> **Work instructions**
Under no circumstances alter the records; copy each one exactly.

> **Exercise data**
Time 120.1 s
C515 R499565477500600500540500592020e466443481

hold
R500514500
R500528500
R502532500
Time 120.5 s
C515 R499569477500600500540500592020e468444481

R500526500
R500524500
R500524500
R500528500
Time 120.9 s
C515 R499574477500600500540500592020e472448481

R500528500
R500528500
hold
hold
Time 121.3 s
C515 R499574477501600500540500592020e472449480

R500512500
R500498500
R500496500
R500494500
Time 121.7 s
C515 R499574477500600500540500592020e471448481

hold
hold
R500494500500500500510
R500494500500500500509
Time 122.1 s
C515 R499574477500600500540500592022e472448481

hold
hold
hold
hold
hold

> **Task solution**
Time 120.1 s
C515 R499565477500600500540500592020e466443481

hold
R500514500
R500528500
R502532500
Time 120.5 s
C515 R499569477500600500540500592020e468444481

R500526500
R500524500
R500524500
R500528500
Time 120.9 s
C515 R499574477500600500540500592020e472448481

R500528500
R500528500
hold
hold
Time 121.3 s
C515 R499574477501600500540500592020e472449480

R500512500
R500498500
R500496500
R500494500
Time 121.7 s
C515 R499574477500600500540500592020e471448481

hold
hold
R500494500500500500510
R500494500500500500509
Time 122.1 s
C515 R499574477500600500540500592022e472448481

hold
hold
hold
hold
hold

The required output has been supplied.